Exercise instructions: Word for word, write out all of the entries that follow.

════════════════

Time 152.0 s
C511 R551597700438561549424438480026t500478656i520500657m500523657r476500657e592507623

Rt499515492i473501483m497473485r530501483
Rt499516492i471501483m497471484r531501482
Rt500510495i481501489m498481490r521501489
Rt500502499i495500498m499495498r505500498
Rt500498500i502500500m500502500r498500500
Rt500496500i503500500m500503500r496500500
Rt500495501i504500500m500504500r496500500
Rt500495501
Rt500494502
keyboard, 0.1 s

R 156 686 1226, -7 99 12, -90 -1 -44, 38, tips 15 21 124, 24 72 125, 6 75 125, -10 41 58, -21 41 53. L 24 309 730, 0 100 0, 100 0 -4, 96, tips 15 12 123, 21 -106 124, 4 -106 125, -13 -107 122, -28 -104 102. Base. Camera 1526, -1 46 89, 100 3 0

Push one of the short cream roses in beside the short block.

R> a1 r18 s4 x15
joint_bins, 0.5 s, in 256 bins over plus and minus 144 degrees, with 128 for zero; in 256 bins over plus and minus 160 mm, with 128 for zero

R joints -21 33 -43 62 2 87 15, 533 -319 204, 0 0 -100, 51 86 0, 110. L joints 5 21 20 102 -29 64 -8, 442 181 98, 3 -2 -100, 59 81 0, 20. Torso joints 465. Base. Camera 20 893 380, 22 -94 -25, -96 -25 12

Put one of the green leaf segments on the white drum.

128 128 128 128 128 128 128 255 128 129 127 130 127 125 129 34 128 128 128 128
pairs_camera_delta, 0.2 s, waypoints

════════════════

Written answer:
Time 152.0 s
C511 R551597700438561549424438480026t500478656i520500657m500523657r476500657e592507623

Rt499515492i473501483m497473485r530501483
Rt499516492i471501483m497471484r531501482
Rt500510495i481501489m498481490r521501489
Rt500502499i495500498m499495498r505500498
Rt500498500i502500500m500502500r498500500
Rt500496500i503500500m500503500r496500500
Rt500495501i504500500m500504500r496500500
Rt500495501
Rt500494502
keyboard, 0.1 s

R 156 686 1226, -7 99 12, -90 -1 -44, 38, tips 15 21 124, 24 72 125, 6 75 125, -10 41 58, -21 41 53. L 24 309 730, 0 100 0, 100 0 -4, 96, tips 15 12 123, 21 -106 124, 4 -106 125, -13 -107 122, -28 -104 102. Base. Camera 1526, -1 46 89, 100 3 0

Push one of the short cream roses in beside the short block.

R> a1 r18 s4 x15
joint_bins, 0.5 s, in 256 bins over plus and minus 144 degrees, with 128 for zero; in 256 bins over plus and minus 160 mm, with 128 for zero

R joints -21 33 -43 62 2 87 15, 533 -319 204, 0 0 -100, 51 86 0, 110. L joints 5 21 20 102 -29 64 -8, 442 181 98, 3 -2 -100, 59 81 0, 20. Torso joints 465. Base. Camera 20 893 380, 22 -94 -25, -96 -25 12

Put one of the green leaf segments on the white drum.

128 128 128 128 128 128 128 255 128 129 127 130 127 125 129 34 128 128 128 128
pairs_camera_delta, 0.2 s, waypoints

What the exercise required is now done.